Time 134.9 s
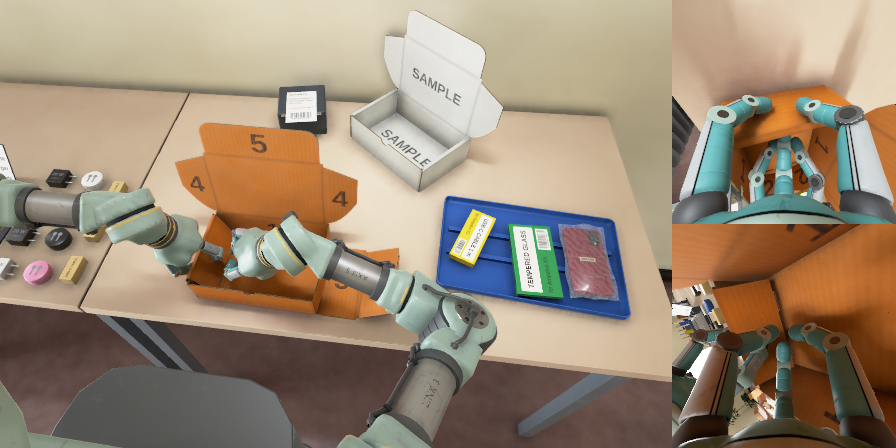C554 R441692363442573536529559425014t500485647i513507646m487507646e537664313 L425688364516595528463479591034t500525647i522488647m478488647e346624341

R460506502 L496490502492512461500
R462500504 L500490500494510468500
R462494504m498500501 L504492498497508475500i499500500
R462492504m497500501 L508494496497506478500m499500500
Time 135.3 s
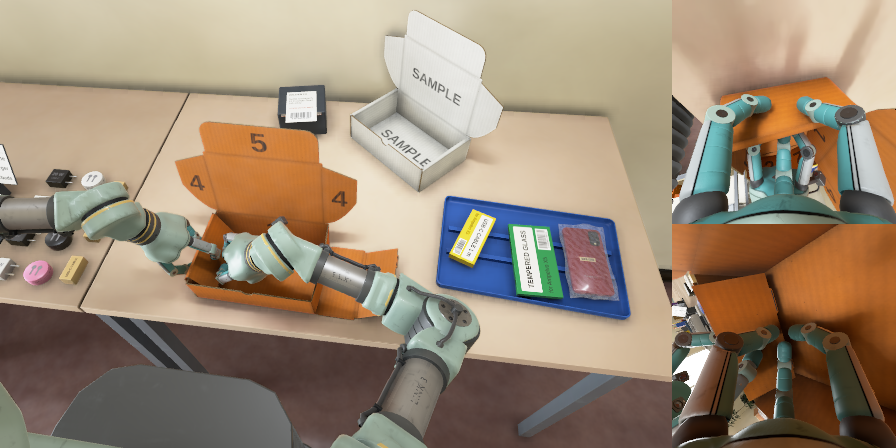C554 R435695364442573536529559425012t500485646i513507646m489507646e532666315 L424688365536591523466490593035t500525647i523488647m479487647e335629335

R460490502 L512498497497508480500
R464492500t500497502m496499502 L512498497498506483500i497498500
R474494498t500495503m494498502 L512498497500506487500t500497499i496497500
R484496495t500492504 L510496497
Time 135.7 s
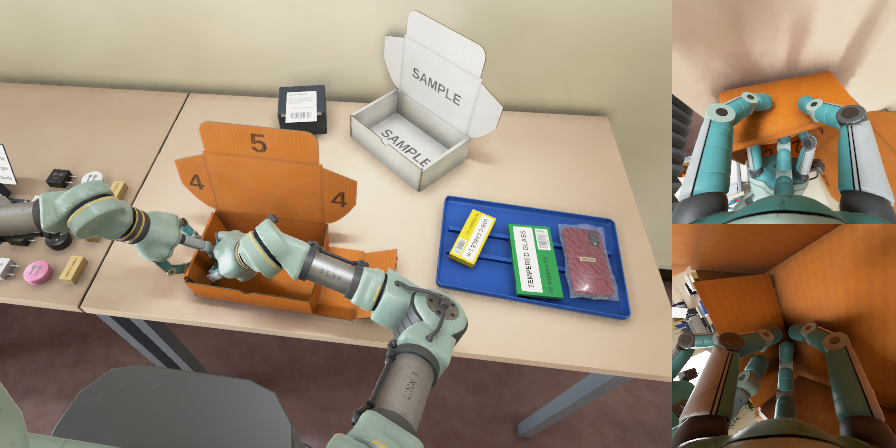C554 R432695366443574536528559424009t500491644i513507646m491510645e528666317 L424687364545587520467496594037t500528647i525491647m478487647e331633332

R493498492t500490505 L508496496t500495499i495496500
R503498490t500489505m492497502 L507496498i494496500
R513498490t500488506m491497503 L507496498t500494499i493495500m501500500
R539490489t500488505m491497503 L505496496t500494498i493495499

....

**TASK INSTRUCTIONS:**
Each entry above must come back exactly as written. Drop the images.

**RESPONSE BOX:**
Time 134.9 s
C554 R441692363442573536529559425014t500485647i513507646m487507646e537664313 L425688364516595528463479591034t500525647i522488647m478488647e346624341

R460506502 L496490502492512461500
R462500504 L500490500494510468500
R462494504m498500501 L504492498497508475500i499500500
R462492504m497500501 L508494496497506478500m499500500
Time 135.3 s
C554 R435695364442573536529559425012t500485646i513507646m489507646e532666315 L424688365536591523466490593035t500525647i523488647m479487647e335629335

R460490502 L512498497497508480500
R464492500t500497502m496499502 L512498497498506483500i497498500
R474494498t500495503m494498502 L512498497500506487500t500497499i496497500
R484496495t500492504 L510496497
Time 135.7 s
C554 R432695366443574536528559424009t500491644i513507646m491510645e528666317 L424687364545587520467496594037t500528647i525491647m478487647e331633332

R493498492t500490505 L508496496t500495499i495496500
R503498490t500489505m492497502 L507496498i494496500
R513498490t500488506m491497503 L507496498t500494499i493495500m501500500
R539490489t500488505m491497503 L505496496t500494498i493495499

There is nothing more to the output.